Tom Brady and the Patriots lost the Chiefs, 23-16, in Week 14. / Maddie Meyer/Getty Images

The New England Patriots are in uncharted territory for a 10-3 team. They've now lost two of their last three games, posting an average scoring margin of -3.0 points per contest during that span.

That's worse than 22 other NFL teams during that same stretch.

Much time has been spent discussing the likely culprit for the offensive vulnerability in New England. The loss of Rob Gronkowski could certainly be playing a role, as can the inexperience of the team's skill-position players.
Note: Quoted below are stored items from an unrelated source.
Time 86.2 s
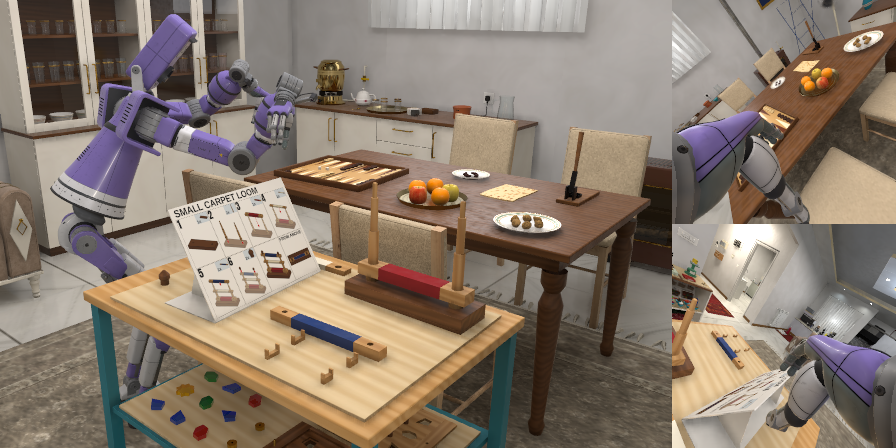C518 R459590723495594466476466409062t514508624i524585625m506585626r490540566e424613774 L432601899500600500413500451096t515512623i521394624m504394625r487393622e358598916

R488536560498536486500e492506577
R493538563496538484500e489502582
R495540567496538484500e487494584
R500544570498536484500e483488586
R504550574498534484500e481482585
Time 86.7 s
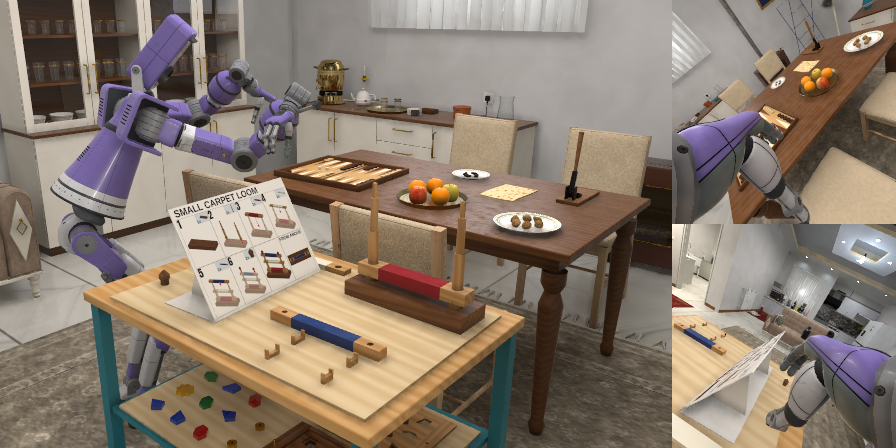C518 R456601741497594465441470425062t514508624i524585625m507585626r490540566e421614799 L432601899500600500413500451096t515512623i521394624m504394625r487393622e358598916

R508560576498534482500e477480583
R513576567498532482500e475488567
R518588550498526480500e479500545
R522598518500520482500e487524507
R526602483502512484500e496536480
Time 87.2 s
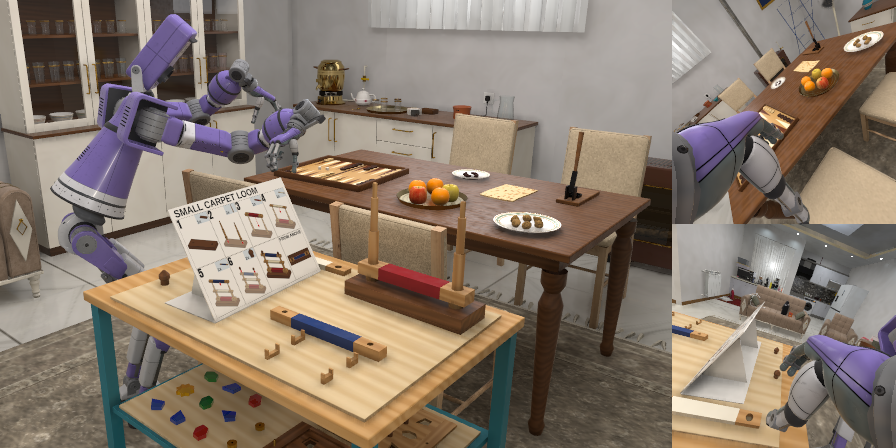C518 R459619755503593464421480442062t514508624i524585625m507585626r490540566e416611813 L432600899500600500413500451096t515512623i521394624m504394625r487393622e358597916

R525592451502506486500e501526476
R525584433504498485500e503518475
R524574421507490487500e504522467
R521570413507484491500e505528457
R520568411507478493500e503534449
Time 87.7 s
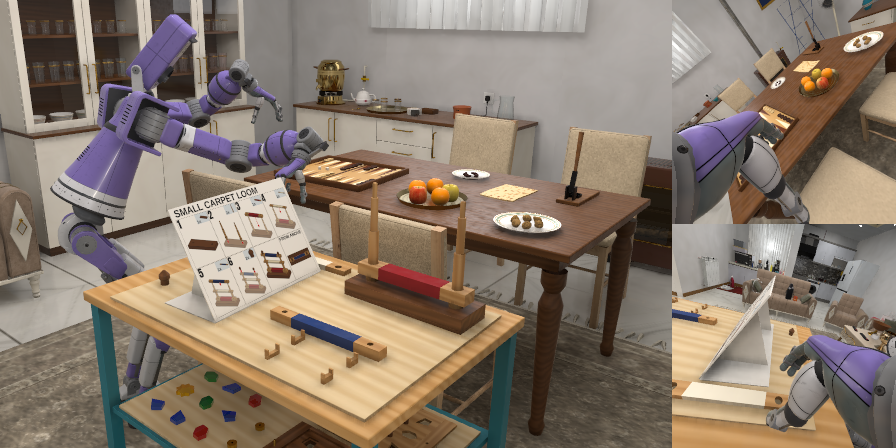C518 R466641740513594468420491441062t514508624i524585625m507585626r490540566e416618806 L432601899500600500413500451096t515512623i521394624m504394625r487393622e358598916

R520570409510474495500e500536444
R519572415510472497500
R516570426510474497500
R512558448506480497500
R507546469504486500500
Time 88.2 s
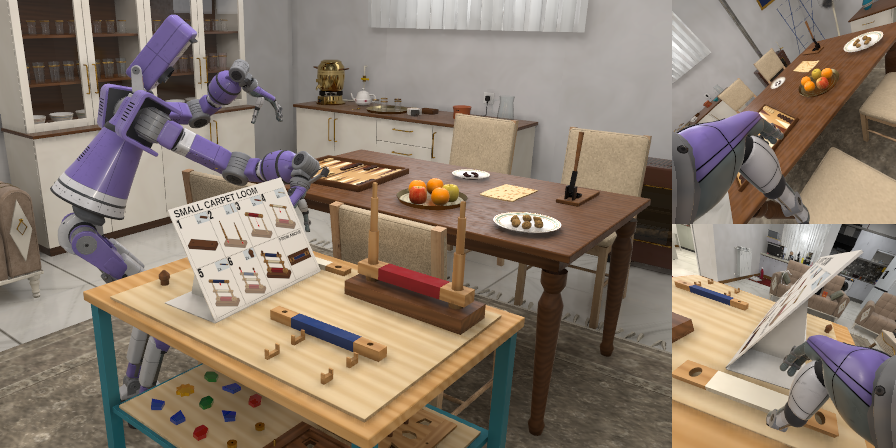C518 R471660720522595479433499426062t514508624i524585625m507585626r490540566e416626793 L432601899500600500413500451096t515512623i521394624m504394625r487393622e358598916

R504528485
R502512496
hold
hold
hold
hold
At the end of the day, though, how much of the struggle can be attributed to the regression of Tom Brady?

Brady's expected points added (EPA) per play figure has been well below the league median since early November. In fact, since his MVP season in 2017, Brady's EPA has continued to follow a downward trajectory, save for a few spikes in production.

Supporting cast can definitely play a role in a quarterbacks' ability to orchestrate successful drives and therefore directly impact his EPA. At the same time, though, no one can play at an MVP-caliber level forever.

No one knows what the future holds for Brady and the Patriots. It would be very Brady-esque for him to turn around next season, or even in the playoffs, with a revamped offense and march through the AFC yet again.

It's also possible, though, that we might just be witnessing the end of an era.